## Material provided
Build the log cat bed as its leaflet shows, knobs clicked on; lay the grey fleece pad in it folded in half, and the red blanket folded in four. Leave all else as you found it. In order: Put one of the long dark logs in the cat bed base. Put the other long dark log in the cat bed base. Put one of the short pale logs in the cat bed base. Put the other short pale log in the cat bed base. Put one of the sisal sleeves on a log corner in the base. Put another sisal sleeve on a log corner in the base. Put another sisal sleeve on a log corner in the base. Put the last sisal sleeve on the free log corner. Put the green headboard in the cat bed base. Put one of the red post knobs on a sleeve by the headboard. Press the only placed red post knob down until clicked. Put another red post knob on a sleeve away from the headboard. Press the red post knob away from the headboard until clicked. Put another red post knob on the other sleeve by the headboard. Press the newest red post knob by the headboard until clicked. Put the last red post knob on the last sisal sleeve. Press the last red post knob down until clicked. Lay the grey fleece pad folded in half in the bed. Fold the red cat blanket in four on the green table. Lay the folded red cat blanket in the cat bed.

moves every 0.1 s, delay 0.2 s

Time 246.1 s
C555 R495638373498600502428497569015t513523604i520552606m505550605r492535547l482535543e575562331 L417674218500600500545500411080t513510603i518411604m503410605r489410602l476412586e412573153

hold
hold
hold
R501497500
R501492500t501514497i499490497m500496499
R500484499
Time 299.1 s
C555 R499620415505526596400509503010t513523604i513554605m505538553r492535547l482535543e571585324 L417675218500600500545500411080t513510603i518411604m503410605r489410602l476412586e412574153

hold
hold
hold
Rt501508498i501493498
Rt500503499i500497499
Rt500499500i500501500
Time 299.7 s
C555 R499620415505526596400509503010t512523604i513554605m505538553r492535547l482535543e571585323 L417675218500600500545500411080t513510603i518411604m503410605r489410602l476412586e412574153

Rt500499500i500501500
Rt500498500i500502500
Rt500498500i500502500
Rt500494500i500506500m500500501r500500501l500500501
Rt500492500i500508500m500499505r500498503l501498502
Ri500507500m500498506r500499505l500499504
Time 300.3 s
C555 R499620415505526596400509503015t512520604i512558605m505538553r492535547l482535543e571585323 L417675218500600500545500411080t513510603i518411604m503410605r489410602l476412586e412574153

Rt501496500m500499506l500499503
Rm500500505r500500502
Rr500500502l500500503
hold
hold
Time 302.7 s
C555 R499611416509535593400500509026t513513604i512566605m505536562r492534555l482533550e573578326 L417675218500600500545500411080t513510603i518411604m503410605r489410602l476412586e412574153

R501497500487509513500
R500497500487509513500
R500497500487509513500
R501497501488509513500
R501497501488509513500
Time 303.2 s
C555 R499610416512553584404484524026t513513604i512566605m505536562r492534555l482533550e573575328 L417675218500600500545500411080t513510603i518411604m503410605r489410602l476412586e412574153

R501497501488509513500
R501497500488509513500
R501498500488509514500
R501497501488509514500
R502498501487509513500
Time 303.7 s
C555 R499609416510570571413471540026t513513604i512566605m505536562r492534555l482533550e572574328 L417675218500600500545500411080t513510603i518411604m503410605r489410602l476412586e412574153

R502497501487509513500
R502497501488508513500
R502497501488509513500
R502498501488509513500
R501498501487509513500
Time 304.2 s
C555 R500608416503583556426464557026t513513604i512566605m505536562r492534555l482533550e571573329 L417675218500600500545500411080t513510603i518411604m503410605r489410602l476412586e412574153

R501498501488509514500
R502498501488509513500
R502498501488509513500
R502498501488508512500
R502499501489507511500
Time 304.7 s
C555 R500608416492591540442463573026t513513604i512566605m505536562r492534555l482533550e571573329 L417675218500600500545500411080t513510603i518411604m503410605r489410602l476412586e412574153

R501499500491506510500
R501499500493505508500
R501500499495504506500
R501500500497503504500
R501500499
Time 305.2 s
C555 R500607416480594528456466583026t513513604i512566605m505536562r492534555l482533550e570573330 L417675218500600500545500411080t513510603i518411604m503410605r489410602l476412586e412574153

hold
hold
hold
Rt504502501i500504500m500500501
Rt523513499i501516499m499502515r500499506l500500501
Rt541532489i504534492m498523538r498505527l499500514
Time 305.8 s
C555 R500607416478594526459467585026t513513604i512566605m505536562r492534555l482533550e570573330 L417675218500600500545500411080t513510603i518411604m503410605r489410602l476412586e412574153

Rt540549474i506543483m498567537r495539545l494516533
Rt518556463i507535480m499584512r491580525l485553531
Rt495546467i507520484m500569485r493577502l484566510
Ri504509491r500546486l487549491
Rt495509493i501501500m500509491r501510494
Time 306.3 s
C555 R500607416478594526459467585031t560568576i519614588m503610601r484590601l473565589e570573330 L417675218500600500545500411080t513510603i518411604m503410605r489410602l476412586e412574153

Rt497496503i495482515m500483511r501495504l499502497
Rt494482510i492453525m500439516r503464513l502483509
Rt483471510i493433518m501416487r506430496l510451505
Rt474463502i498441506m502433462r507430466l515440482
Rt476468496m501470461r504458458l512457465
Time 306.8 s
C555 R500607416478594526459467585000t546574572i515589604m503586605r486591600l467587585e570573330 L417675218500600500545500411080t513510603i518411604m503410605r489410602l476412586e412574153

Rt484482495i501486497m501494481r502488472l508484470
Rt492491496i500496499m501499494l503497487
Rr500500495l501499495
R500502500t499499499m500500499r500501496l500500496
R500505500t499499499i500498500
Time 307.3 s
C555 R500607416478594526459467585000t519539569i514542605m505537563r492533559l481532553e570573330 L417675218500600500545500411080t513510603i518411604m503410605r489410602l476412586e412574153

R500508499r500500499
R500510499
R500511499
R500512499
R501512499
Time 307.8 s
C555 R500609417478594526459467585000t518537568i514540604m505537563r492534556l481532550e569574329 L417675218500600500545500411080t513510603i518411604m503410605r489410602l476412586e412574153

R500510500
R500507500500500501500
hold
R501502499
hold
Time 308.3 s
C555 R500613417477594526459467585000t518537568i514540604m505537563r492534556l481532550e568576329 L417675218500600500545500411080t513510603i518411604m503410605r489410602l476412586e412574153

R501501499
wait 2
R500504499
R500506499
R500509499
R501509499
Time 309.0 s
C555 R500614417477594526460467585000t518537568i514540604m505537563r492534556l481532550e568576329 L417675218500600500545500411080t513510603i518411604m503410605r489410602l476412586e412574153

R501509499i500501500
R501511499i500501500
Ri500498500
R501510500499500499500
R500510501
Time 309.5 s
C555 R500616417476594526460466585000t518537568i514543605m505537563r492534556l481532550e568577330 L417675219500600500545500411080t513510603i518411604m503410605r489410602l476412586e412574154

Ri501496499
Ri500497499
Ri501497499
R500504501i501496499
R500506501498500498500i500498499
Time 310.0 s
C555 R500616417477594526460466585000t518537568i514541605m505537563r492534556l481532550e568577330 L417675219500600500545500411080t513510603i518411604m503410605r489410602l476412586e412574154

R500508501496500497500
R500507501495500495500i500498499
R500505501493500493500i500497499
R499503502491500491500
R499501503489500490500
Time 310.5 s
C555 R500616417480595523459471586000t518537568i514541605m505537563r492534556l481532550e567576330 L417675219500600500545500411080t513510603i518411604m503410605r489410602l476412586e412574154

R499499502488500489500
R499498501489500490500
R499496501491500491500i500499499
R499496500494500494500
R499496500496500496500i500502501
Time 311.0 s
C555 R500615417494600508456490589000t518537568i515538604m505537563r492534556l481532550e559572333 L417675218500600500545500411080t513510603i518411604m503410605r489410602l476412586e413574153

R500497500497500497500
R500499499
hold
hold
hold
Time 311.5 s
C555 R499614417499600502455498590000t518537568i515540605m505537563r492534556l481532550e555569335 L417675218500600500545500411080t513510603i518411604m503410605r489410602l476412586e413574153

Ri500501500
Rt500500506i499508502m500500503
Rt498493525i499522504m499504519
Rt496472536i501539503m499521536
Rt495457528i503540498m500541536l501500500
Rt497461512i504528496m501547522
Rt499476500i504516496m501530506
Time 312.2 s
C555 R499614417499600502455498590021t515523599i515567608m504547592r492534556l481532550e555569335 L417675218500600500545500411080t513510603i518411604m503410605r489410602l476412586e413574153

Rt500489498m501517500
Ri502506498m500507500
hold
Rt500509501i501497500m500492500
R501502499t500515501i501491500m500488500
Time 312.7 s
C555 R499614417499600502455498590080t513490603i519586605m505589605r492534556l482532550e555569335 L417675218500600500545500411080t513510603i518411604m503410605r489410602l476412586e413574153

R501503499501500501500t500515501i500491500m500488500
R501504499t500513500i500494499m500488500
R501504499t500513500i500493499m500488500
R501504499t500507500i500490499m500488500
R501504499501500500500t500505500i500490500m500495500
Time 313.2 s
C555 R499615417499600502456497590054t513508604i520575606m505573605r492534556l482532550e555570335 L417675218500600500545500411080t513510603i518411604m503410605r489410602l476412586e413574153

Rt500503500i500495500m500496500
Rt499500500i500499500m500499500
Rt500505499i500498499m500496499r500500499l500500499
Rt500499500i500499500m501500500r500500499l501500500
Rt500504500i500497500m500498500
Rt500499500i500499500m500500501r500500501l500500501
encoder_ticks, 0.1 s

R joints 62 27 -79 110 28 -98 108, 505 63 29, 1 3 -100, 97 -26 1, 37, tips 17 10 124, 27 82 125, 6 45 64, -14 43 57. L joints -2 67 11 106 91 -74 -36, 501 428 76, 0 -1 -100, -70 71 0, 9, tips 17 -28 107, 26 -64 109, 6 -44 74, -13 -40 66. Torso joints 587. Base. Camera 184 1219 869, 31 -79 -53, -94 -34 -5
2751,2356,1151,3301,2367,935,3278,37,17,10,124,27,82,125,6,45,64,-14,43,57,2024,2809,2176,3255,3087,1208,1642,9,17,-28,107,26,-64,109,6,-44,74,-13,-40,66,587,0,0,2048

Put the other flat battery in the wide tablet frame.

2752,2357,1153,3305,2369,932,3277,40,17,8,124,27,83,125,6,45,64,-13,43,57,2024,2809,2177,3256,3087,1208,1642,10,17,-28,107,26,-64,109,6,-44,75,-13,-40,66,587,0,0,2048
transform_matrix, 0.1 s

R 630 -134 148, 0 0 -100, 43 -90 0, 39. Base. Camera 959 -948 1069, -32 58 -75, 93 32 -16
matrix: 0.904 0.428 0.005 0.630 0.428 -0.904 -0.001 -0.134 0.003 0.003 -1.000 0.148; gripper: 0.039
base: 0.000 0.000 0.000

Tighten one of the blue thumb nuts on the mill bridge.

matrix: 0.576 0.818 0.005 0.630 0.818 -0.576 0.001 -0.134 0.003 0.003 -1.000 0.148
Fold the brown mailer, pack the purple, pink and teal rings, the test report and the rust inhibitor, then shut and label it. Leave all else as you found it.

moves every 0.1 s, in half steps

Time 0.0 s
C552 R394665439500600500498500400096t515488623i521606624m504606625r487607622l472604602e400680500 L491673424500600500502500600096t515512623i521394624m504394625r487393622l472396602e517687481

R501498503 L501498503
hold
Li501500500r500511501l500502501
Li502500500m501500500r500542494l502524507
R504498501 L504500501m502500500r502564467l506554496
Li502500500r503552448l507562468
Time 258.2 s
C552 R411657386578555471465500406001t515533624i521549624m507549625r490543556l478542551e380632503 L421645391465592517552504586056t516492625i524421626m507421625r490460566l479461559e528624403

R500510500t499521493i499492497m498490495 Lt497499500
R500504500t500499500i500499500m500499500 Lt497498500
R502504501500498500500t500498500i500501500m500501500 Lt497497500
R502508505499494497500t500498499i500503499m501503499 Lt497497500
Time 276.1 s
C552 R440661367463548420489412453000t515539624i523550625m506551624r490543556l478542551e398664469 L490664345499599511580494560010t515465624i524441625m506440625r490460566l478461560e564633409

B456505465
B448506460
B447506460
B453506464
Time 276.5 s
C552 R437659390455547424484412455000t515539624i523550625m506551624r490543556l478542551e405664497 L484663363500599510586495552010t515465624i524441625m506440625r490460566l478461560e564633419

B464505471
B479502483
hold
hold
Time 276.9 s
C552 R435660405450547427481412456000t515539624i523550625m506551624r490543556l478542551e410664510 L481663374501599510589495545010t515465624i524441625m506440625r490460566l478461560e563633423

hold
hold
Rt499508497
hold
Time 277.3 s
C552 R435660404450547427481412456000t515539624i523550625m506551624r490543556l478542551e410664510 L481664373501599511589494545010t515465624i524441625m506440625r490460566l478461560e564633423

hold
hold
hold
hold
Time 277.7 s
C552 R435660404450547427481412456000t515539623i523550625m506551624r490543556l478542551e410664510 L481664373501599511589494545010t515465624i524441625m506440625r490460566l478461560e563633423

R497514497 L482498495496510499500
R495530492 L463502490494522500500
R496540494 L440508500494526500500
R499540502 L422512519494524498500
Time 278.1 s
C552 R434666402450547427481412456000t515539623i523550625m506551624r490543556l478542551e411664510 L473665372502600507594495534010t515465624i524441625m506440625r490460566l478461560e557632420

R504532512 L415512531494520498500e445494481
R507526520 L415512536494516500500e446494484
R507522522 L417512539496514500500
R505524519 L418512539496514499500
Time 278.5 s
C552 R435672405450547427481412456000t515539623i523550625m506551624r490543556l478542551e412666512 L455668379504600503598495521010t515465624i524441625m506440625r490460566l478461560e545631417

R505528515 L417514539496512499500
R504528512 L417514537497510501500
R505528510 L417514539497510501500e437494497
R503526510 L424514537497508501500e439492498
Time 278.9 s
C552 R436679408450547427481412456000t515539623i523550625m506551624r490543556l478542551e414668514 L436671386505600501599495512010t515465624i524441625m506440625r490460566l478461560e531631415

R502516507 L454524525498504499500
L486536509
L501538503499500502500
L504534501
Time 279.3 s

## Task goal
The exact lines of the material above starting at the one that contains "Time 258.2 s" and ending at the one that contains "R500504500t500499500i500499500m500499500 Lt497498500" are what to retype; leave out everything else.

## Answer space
Time 258.2 s
C552 R411657386578555471465500406001t515533624i521549624m507549625r490543556l478542551e380632503 L421645391465592517552504586056t516492625i524421626m507421625r490460566l479461559e528624403

R500510500t499521493i499492497m498490495 Lt497499500
R500504500t500499500i500499500m500499500 Lt497498500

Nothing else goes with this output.